7.1 Batch Apex skeleton
global class TaskArchiveBatch implements Database.Batchable<SObject>, Database.AllowsCallouts {
global Database.QueryLocator start(Database.BatchableContext ctx) {
return Database.getQueryLocator([
SELECT Id, Subject, Status, ActivityDate, OwnerId, CreatedDate, LastModifiedDate
FROM Task
WHERE ActivityDate < :Date.today().addMonths(-6)
]);
}
global void execute(Database.BatchableContext ctx, List<Task> scope) {
String csvBody = buildCsv(scope);
String fileName =
'task-archive-' +
Date.today().format() + '-' +
String.valueOf(System.currentTimeMillis()) + '-' +
ctx.getJobId().substring(0, 8) +
'.csv';
AzureBlobArchiver.uploadCsv(fileName, csvBody);
// Optional: delete the tasks *after* you’re confident in the archive
// delete scope;
}
global void finish(Database.BatchableContext ctx) {
// Log results, send email, etc.
}
private String buildCsv(List<Task> scope) {
List<String> rows = new List<String>();
rows.add('Id,Subject,Status,ActivityDate,OwnerId,CreatedDate,LastModifiedDate');
for (Task t : scope) {
List<String> cols = new List<String>{
escapeCsv(t.Id),
escapeCsv(t.Subject),
escapeCsv(t.Status),
escapeCsv(String.valueOf(t.ActivityDate)),
escapeCsv(String.valueOf(t.OwnerId)),
escapeCsv(String.valueOf(t.CreatedDate)),
escapeCsv(String.valueOf(t.LastModifiedDate))
};
rows.add(String.join(cols, ','));
}
return String.join(rows, '\n');
}
private String escapeCsv(String value) {
if (value == null) return '';
Boolean mustQuote = value.contains('"') || value.contains(',') || value.contains('\n');
String result = value.replace('"', '""');
return mustQuote ? '"' + result + '"' : result;
}
}
Then schedule it with a Schedulable or via the UI to run nightly/weekly.

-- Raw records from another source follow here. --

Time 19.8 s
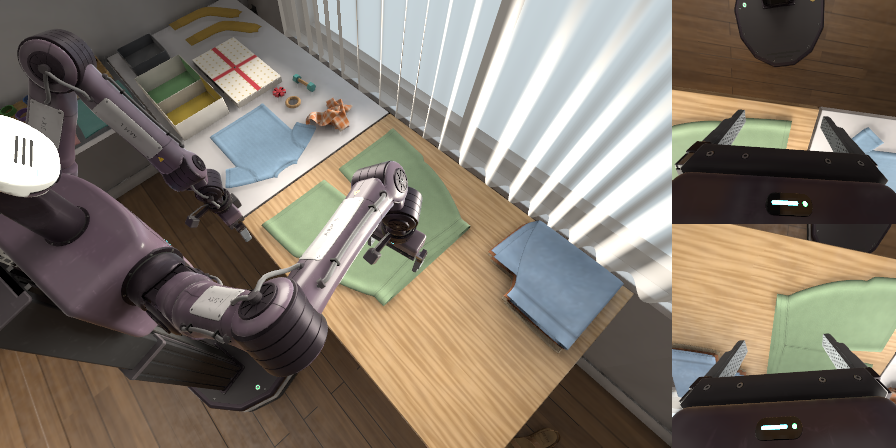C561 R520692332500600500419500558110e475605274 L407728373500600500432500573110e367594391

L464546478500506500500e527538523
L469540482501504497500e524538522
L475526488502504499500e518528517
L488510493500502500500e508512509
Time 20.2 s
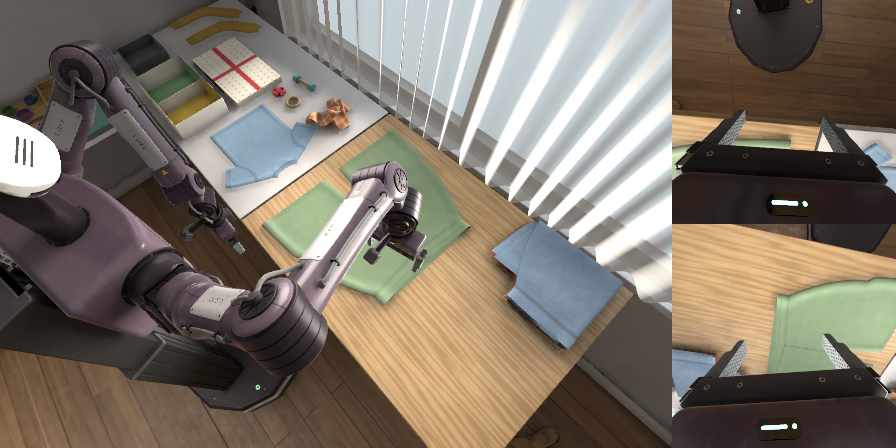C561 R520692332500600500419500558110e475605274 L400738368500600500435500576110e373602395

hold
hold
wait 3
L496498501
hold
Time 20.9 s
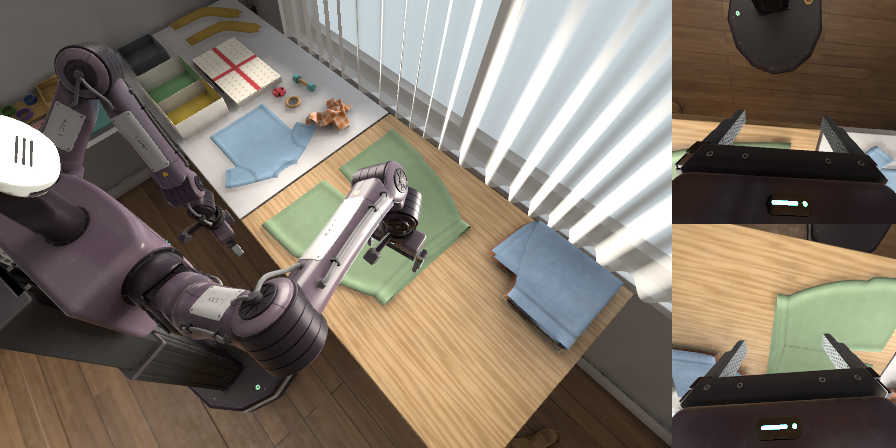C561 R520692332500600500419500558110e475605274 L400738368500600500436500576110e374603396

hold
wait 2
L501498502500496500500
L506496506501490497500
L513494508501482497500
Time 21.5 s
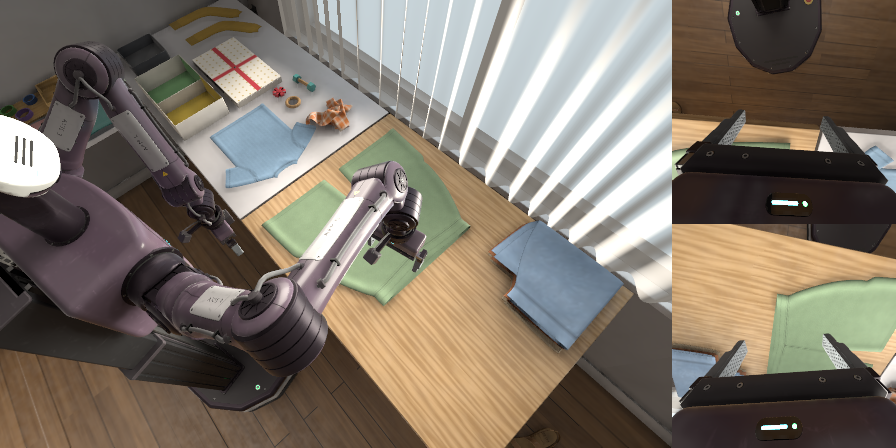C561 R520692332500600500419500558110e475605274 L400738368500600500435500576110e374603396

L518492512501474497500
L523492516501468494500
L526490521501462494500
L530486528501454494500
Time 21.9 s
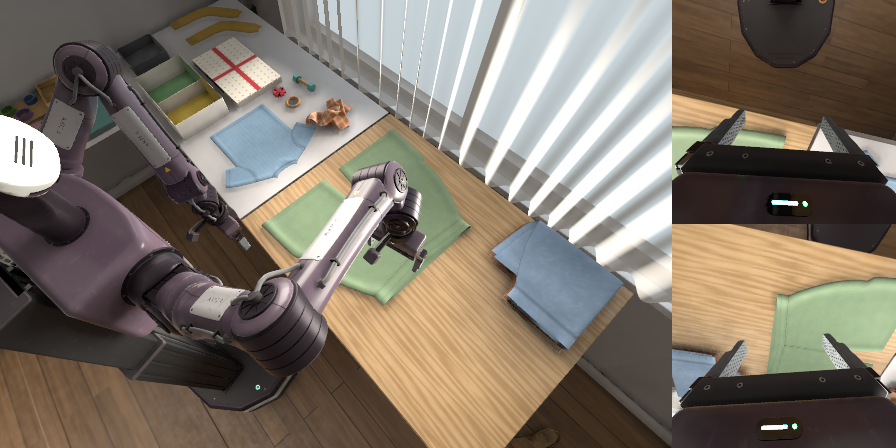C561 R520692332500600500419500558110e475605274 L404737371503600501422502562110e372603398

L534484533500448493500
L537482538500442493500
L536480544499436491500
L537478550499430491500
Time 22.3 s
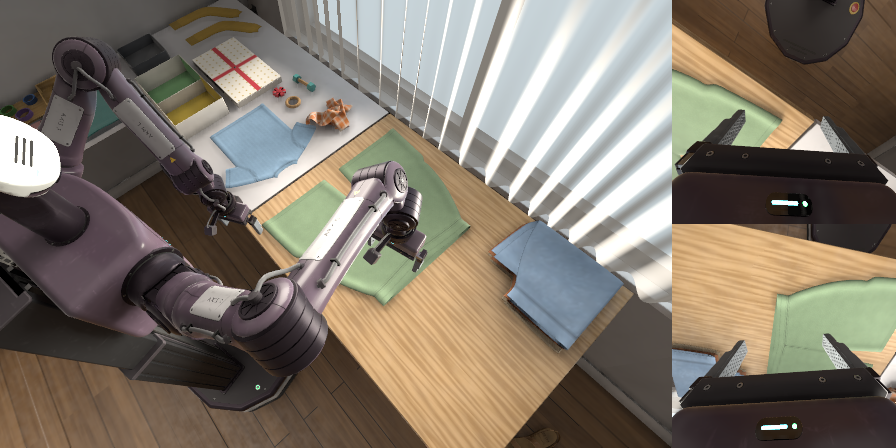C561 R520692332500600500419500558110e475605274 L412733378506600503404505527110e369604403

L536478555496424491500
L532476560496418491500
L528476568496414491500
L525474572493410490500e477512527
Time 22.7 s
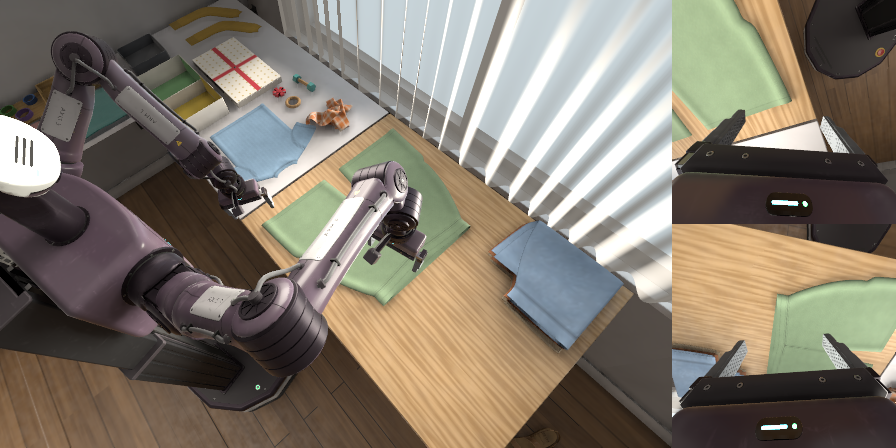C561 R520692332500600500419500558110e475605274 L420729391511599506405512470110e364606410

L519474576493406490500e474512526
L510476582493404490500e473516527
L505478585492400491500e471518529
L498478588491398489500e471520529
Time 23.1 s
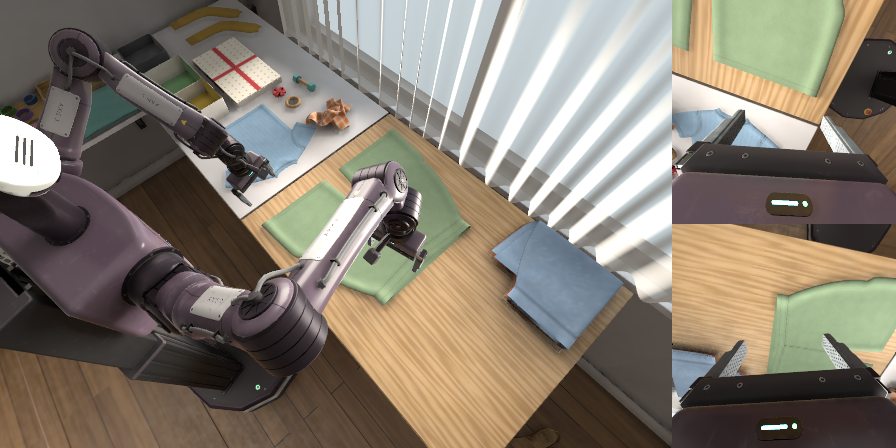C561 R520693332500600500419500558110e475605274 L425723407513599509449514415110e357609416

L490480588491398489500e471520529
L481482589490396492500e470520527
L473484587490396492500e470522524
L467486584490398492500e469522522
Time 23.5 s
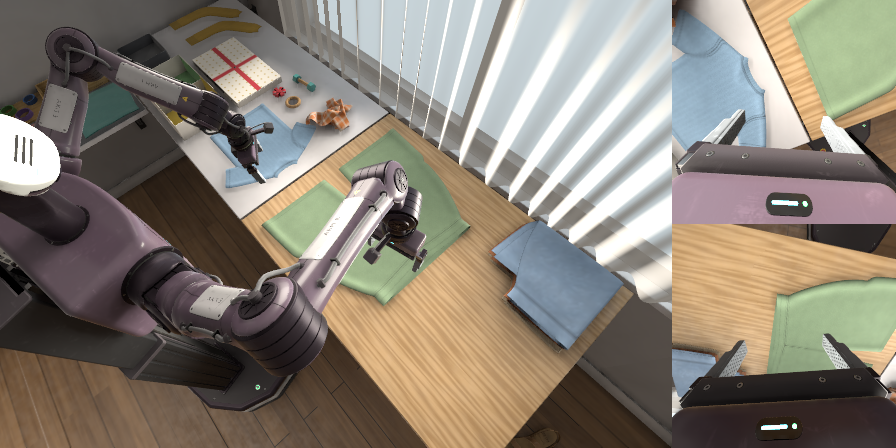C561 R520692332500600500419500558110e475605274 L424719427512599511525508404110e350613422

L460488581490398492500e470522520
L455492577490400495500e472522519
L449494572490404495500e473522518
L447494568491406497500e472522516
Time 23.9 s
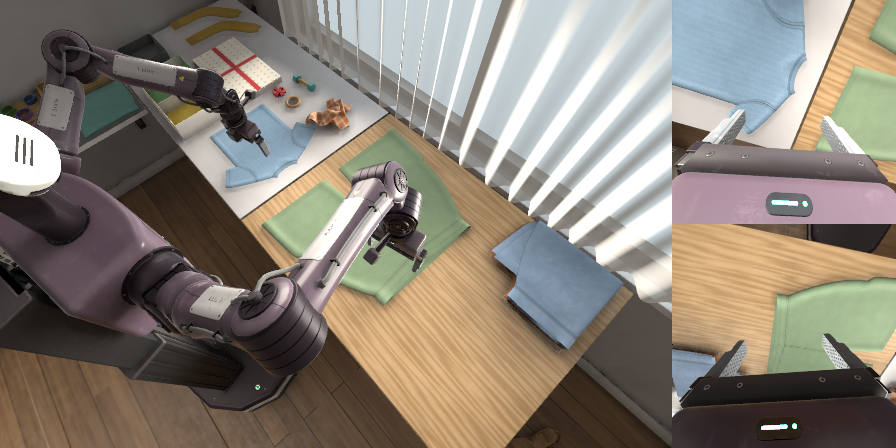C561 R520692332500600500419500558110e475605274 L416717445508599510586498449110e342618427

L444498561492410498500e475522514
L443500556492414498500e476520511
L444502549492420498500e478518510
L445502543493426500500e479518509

Full source can be downloaded from github here
8. Where to Go Next
Once Blob uploads are working from Apex, you can:
- Use Azure Data Factory or Logic Apps to automatically load those CSVs into Azure SQL, using a Copy activity
- Add APIM or an Azure Function as a front-door later if you want to hide SAS usage from Salesforce completely.
- Build Power BI or other reporting on top of Azure SQL / Synapse later.